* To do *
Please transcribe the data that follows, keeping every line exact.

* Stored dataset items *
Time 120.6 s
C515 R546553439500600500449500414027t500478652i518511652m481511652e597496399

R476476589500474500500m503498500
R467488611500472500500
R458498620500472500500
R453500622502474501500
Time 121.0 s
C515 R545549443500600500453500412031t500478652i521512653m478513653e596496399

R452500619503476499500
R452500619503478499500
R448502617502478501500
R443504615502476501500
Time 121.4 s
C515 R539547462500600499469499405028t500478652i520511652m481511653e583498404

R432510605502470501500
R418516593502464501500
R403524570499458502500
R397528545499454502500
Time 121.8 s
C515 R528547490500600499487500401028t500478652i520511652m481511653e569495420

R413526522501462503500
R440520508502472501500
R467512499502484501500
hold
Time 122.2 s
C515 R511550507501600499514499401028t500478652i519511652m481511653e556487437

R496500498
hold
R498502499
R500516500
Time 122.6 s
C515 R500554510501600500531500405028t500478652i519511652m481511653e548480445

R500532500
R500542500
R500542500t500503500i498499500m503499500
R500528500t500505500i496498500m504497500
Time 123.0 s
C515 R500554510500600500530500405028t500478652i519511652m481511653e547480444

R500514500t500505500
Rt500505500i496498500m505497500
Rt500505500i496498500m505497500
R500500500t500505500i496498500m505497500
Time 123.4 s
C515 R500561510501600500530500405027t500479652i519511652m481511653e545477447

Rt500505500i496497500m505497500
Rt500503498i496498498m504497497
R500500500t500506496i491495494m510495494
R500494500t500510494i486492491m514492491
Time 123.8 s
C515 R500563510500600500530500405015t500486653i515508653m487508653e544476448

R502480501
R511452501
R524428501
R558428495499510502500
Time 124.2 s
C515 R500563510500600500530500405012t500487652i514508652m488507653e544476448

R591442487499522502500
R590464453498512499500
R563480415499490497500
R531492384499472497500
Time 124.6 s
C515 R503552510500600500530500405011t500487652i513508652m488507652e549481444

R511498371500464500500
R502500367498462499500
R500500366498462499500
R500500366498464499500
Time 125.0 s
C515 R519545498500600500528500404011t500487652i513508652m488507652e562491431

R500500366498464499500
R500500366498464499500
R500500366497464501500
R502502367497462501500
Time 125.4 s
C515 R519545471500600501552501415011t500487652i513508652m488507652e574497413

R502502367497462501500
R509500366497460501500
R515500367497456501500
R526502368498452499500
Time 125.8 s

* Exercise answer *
Time 120.6 s
C515 R546553439500600500449500414027t500478652i518511652m481511652e597496399

R476476589500474500500m503498500
R467488611500472500500
R458498620500472500500
R453500622502474501500
Time 121.0 s
C515 R545549443500600500453500412031t500478652i521512653m478513653e596496399

R452500619503476499500
R452500619503478499500
R448502617502478501500
R443504615502476501500
Time 121.4 s
C515 R539547462500600499469499405028t500478652i520511652m481511653e583498404

R432510605502470501500
R418516593502464501500
R403524570499458502500
R397528545499454502500
Time 121.8 s
C515 R528547490500600499487500401028t500478652i520511652m481511653e569495420

R413526522501462503500
R440520508502472501500
R467512499502484501500
hold
Time 122.2 s
C515 R511550507501600499514499401028t500478652i519511652m481511653e556487437

R496500498
hold
R498502499
R500516500
Time 122.6 s
C515 R500554510501600500531500405028t500478652i519511652m481511653e548480445

R500532500
R500542500
R500542500t500503500i498499500m503499500
R500528500t500505500i496498500m504497500
Time 123.0 s
C515 R500554510500600500530500405028t500478652i519511652m481511653e547480444

R500514500t500505500
Rt500505500i496498500m505497500
Rt500505500i496498500m505497500
R500500500t500505500i496498500m505497500
Time 123.4 s
C515 R500561510501600500530500405027t500479652i519511652m481511653e545477447

Rt500505500i496497500m505497500
Rt500503498i496498498m504497497
R500500500t500506496i491495494m510495494
R500494500t500510494i486492491m514492491
Time 123.8 s
C515 R500563510500600500530500405015t500486653i515508653m487508653e544476448

R502480501
R511452501
R524428501
R558428495499510502500
Time 124.2 s
C515 R500563510500600500530500405012t500487652i514508652m488507653e544476448

R591442487499522502500
R590464453498512499500
R563480415499490497500
R531492384499472497500
Time 124.6 s
C515 R503552510500600500530500405011t500487652i513508652m488507652e549481444

R511498371500464500500
R502500367498462499500
R500500366498462499500
R500500366498464499500
Time 125.0 s
C515 R519545498500600500528500404011t500487652i513508652m488507652e562491431

R500500366498464499500
R500500366498464499500
R500500366497464501500
R502502367497462501500
Time 125.4 s
C515 R519545471500600501552501415011t500487652i513508652m488507652e574497413

R502502367497462501500
R509500366497460501500
R515500367497456501500
R526502368498452499500
Time 125.8 s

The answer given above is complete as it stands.